The Medicare program and Medicare beneficiaries could have saved a combined $1.6 billion if provider-based facilities charged the same payment rate as freestanding facilities, OIG found.
Medicare and its beneficiaries paid significantly higher prices at provider-based facilities than they would have paid to freestanding facilities for the same services, according to a report from the Office of Inspector General (OIG).
OIG conducted the audit because three Medicare Payment Advisory Commission (MedPAC) reports and a previous OIG report had found that hospitals were increasingly buying physician practices and running them as provider-based facilities to receive higher payment rates.
OIG aimed to identify the potential cost savings to Medicare and its beneficiaries by comparing payments for services at provider-based facilities to what payments would have been at freestanding facilities for the same services.
The data reflects $3.95 billion in payments for evaluation and management (E/M) services from 2010 through 2017 in eight states: California, Colorado, Florida, Louisiana, Michigan, Missouri, New York, and Texas. Researchers compiled the data using outpatient and Physician Fee Schedule (PFS) claims for E/M services performed in provider-based facilities.
The report found that the Medicare program and Medicare beneficiaries could have seen significant savings for E/M services if the services were paid as if freestanding facilities provided them.

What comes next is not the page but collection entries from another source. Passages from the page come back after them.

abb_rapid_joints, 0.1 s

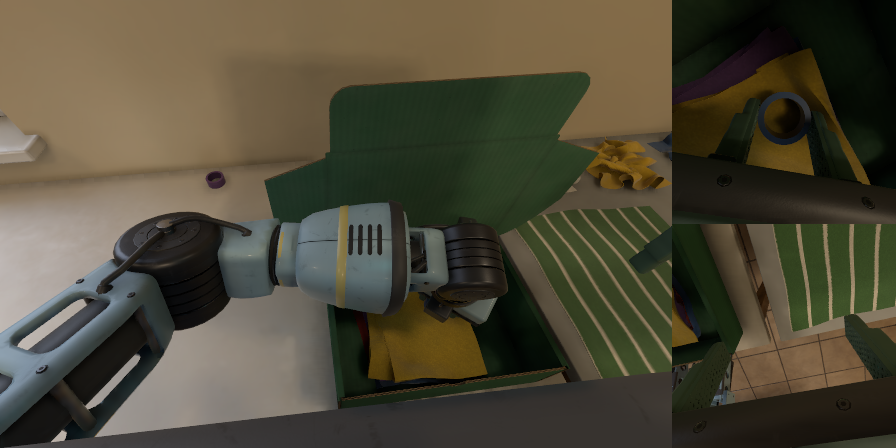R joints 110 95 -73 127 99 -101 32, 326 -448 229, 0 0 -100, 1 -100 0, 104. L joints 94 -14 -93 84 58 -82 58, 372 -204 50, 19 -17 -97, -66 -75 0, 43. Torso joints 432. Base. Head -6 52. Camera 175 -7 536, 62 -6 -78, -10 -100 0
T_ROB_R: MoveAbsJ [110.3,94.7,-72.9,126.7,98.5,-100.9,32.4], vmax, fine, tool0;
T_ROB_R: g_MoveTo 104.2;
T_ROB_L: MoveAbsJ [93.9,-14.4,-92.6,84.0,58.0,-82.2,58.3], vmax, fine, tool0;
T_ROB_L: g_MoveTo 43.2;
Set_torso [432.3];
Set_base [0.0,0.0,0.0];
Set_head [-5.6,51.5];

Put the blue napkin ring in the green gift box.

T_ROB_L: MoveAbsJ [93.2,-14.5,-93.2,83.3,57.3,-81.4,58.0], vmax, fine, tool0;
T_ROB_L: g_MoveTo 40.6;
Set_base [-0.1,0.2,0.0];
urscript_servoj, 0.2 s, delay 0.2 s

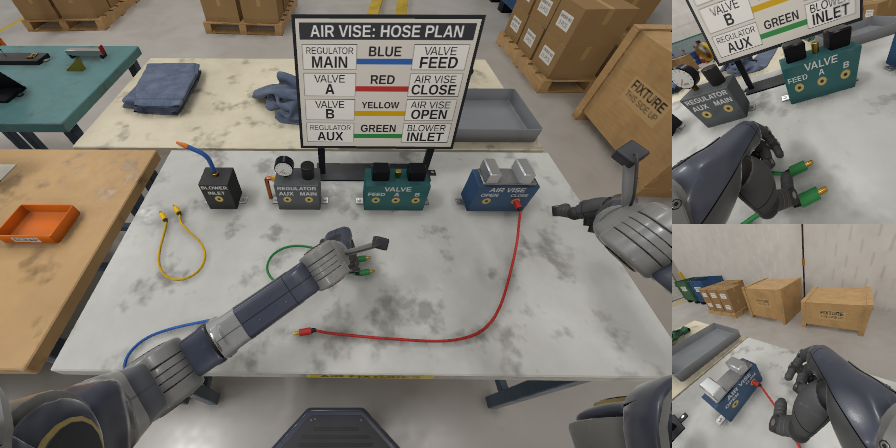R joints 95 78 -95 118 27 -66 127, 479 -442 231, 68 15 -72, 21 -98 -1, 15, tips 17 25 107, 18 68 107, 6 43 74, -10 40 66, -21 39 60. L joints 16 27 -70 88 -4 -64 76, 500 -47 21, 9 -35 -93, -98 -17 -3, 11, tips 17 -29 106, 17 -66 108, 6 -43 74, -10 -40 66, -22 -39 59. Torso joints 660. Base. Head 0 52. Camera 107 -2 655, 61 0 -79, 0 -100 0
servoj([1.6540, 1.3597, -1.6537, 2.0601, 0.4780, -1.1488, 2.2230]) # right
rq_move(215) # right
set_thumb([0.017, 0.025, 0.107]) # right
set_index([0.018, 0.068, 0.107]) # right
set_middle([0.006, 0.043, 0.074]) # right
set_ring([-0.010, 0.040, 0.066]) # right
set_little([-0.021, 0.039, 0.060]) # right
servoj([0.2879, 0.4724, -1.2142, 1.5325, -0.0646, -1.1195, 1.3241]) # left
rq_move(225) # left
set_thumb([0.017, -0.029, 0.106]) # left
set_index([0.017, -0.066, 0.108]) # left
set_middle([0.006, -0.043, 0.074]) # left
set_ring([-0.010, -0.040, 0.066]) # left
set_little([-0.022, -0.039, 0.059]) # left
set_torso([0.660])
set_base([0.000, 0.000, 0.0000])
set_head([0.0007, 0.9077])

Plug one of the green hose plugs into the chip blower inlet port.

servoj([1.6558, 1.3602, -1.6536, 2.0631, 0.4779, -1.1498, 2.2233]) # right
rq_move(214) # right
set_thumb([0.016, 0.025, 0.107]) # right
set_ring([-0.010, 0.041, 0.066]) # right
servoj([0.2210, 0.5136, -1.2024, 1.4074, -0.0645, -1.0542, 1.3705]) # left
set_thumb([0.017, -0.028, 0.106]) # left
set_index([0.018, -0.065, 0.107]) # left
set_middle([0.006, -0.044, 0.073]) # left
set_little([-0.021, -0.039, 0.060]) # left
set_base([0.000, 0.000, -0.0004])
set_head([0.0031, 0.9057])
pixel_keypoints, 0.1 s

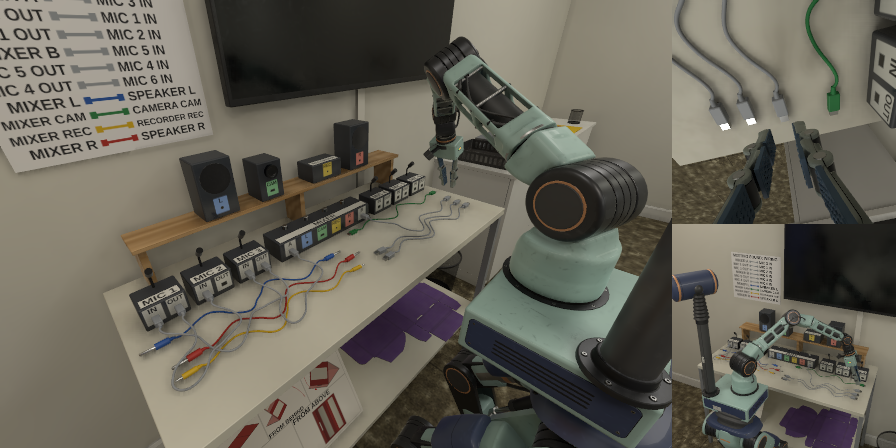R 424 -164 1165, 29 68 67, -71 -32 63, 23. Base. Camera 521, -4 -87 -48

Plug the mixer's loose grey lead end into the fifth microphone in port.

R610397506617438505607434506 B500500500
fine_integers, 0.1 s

Medicare paid $3.2 billion and beneficiaries paid $794 million for E/M services performed at provider-based facilities during the audit period. If the physicians had been paid at the freestanding PFS non-facility rate and hospitals paid nothing under the Outpatient Prospective Payment System (OPPS), Medicare would have paid $1.8 billion, while beneficiaries would have paid $460 million.

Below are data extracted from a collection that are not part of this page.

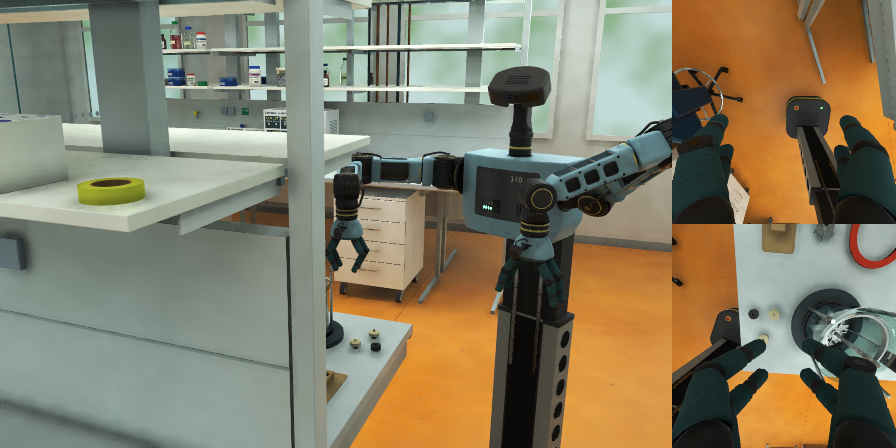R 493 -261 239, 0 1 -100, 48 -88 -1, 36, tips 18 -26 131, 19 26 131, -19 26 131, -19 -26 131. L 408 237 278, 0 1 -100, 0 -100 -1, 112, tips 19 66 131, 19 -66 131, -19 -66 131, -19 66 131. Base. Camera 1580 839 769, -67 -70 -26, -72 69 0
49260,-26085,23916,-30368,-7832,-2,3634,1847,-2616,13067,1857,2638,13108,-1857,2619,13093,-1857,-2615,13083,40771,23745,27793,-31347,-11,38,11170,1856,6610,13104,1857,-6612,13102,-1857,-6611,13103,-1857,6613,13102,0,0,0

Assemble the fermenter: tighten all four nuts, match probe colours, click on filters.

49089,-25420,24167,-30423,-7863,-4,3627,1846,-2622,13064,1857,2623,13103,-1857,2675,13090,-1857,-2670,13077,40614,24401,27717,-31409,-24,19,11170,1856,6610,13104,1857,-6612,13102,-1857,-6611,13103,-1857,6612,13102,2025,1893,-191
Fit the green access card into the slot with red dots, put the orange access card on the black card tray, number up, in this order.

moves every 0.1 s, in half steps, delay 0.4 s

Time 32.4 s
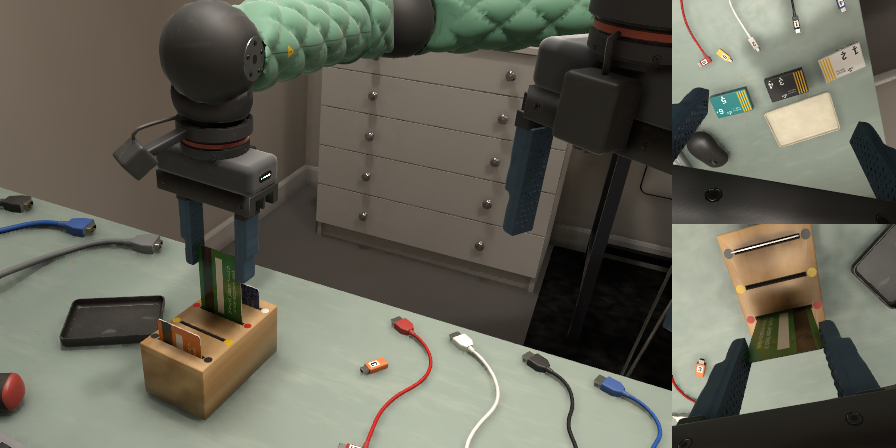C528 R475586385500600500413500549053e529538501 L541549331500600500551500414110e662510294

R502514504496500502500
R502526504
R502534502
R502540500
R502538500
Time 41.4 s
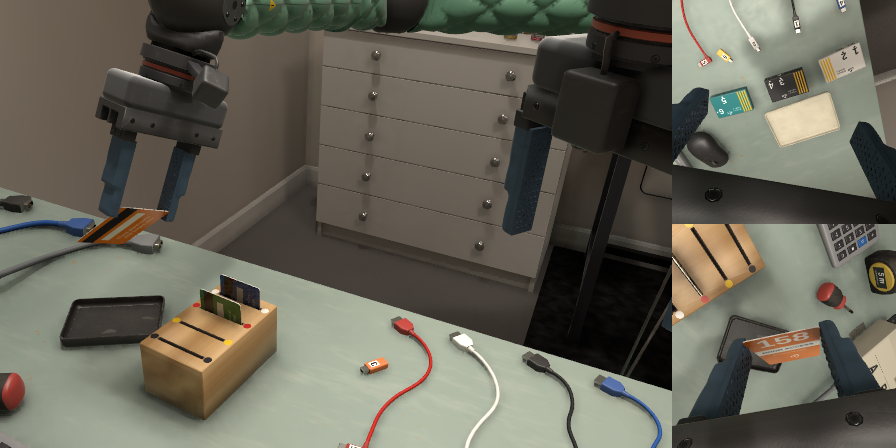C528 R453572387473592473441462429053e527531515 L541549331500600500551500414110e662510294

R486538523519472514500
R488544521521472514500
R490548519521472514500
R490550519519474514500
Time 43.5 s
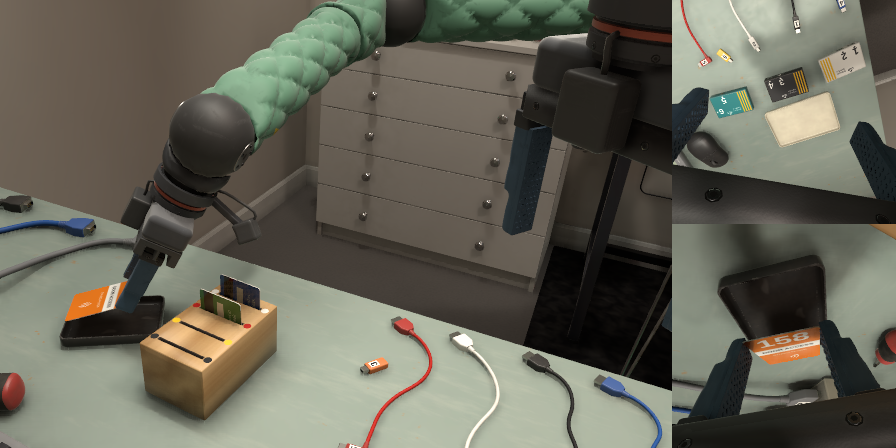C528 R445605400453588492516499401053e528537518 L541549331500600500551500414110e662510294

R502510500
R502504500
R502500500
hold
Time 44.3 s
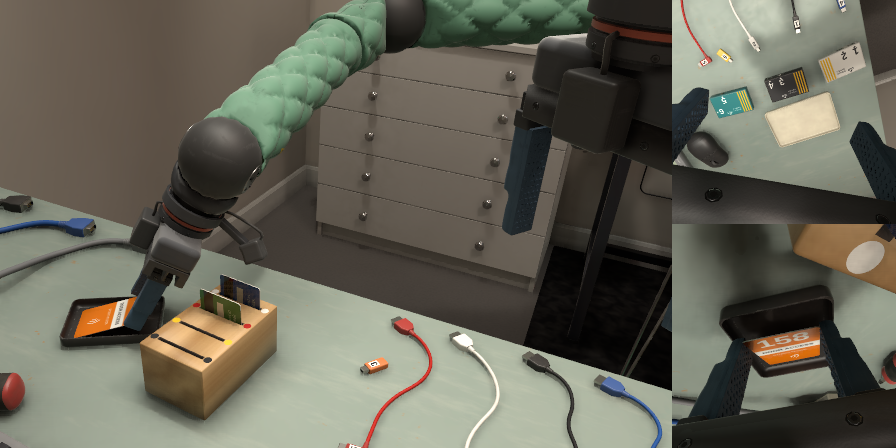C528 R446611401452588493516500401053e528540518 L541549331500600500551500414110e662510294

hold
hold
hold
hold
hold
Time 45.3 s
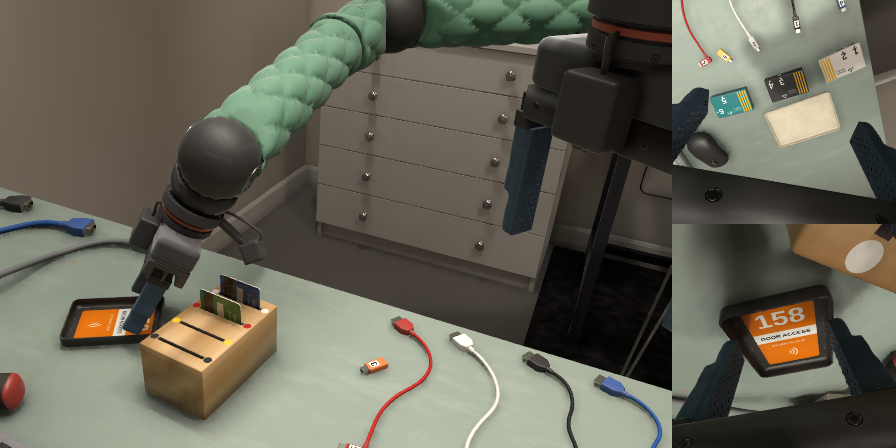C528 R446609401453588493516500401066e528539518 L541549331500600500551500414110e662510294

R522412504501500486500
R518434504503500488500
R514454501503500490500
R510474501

This amounts to $1.3 billion in savings for Medicare and $334 million for Medicare beneficiaries, for a combined cost savings of over $1.6 billion.

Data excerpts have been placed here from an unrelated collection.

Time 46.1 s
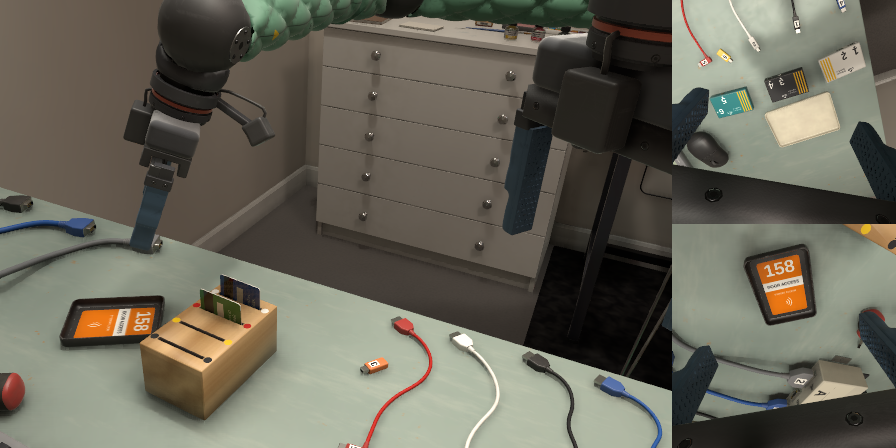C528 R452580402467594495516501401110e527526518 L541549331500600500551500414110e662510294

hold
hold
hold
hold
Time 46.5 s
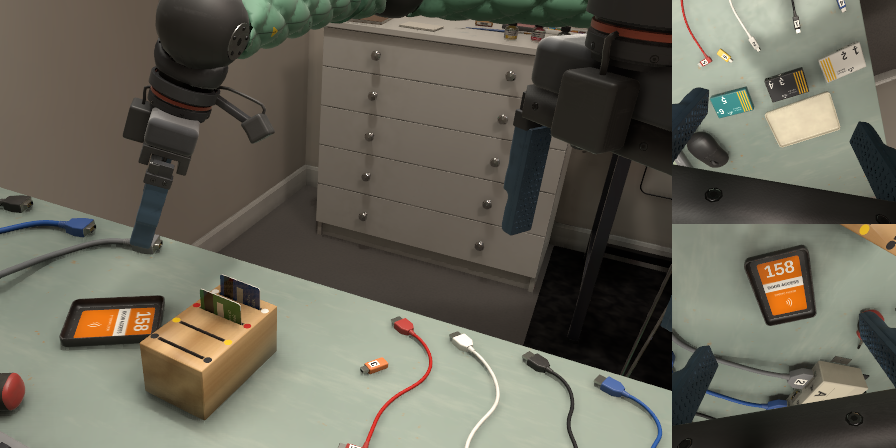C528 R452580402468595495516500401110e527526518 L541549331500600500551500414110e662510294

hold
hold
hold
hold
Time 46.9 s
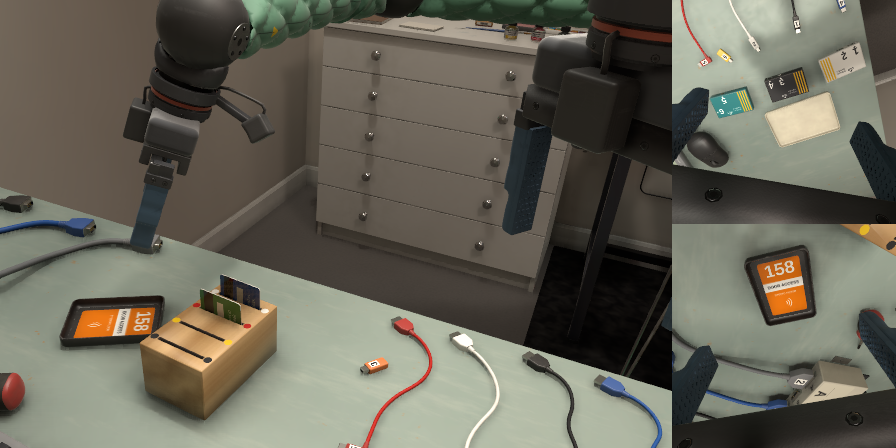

In addition, if payments to provider-based facilities had been based on the freestanding facility rate, beneficiaries would have only had to make one coinsurance payment instead of two and the cost-sharing would have likely been lower as well, the report noted.
In the CY 2018 OPPS final rule and CY 2019 PFS final rule, CMS took measures to equalize payments between provider-based facilities and freestanding facilities. The agency adjusted the rates so that both facilities would be paid at 40 percent of what they would have been paid under the OPPS.
If this adjustment had been effective during the audit period, Medicare and its beneficiaries would have saved $1.4 billion on E/M services.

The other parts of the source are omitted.